Are there reliable tumor markers for esophageal cancer?

Tumor markers are substances that are present in, or produced by, tumor cells during tumor proliferation, or can be produced by the body in response to tumor stimulation. Doctors can find these substances by testing the patient’s blood, urine, and other body fluids.

There are no particularly reliable tumor markers for esophageal cancer, but a combination of two or more markers can be meaningful for diagnosis or screening.

In clinical practice, markers that physicians may choose include:

  • Carcinoembryonic antigen (CEA)
  • Glycoprotein antigen CA72-4
  • Glycan antigen CA19-9
  • Squamous cell carcinoma-associated antigen (SCC)
  • Cytokeratin 21-1 (Cyfra21-1)

There are two broad conditions that require tumor markers:

  • For patients with suspected or post-treatment disease, markers can be used as an adjunct to help diagnose or assess prognosis;
  • For the physical examination population, markers are used as a screening tool and also serve to aid in the screening and early detection of esophageal cancer.

Why did my doctor recommend a tumor marker when I suspect esophageal cancer?

For suspected patients, tumor markers are a must. There are two specific reasons for this:

1. as an adjunctive diagnostic tool in high-risk groups

Tumors can be detected by tumor markers when they grow to 2 to 3 mm. It is an important clue to detect asymptomatic esophageal cancer and can be used as an adjunctive diagnostic tool.

In the diagnosis of esophageal cancer, the sensitivity of testing for one tumor marker alone is relatively low. For example, the sensitivities of Cyfra21-1, CA72-4, CEA, and CA19-9 were 49.16%, 30.89%, 28%, and 18%, respectively.

Why are the sensitivities of single tumor markers so low?
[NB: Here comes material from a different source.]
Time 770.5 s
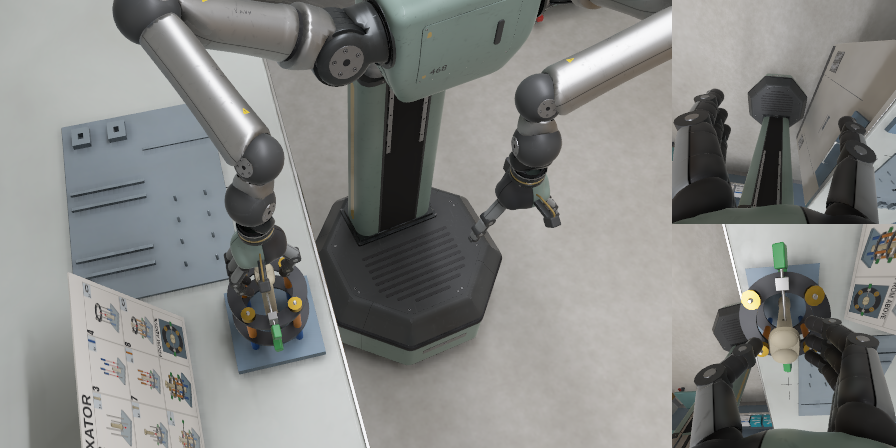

There are roughly 3 reasons: 1. one tumor can produce multiple tumor markers; 2. different tumors or different tissue types of the same tumor can have the same tumor markers; and 3. the quality and quantity of tumor markers are highly variable from patient to patient.

So, instead of testing a single marker, the clinical practice is usually a “combination”. The combination of two or more tumor markers will result in more reliable results and significantly higher sensitivity. For example, a combination of Cyfra21-1 and CA72-4 has a positive detection rate of 65.00%, and CEA combined with CA19-9 can increase the sensitivity to 42%.

2.

2. Can be used for diagnosis, periodic review or efficacy evaluation, and prognosis assessment in patients with confirmed disease

  • Staging and determination of benignity and malignancy

In patients with diagnosed tumors, tumor markers can help distinguish the benignity and type of tumor.

  • Efficacy assessment of tumors

Tumor markers help to clarify whether surgery, radiation therapy, or drug therapy is effective. Often, tumor markers decline significantly after successful treatment.

  • Tumor recurrence monitoring and prognosis determination

Tumor patients need to be reviewed regularly to monitor tumor marker levels dynamically to help determine if they have recurred. If the tumor marker level is higher than 25% of the first test at the time of review, it should be measured again in 2 to 4 weeks. If the level is elevated for 2 consecutive times, it may indicate recurrence or metastasis.

Week 6 post-treatment

within the first 3 years

Tumor marker review

Retest time

Number of reviews

First review

Tested once every 3 months

3 to 5 years

Tested every six months

5 to 7 years

Tested once a year

What does it mean when a tumor marker is found to be elevated during a physical exam?

Does an elevated corresponding tumor marker on a physical exam mean that you have esophageal cancer? No, it does not.

Tumor markers are only relatively specific or abnormal substances produced by tumors and have no effect on the development of tumors by themselves. The most important thing is that it is not a good idea to use it as a marker. Therefore, tumor markers are only an aid to diagnose or assess the efficacy of treatment. Imaging data and pathological diagnosis are the gold standard for diagnosis. There are also no therapeutic drugs or methods for tumor markers in clinical practice.

If you have an elevated tumor marker during a physical exam, your doctor will take a detailed history, including past medical history and current symptoms, to see if the disease is benign first. If esophageal cancer is suspected, you will be asked to undergo upper gastrointestinal imaging, gastroscopy, and other tests.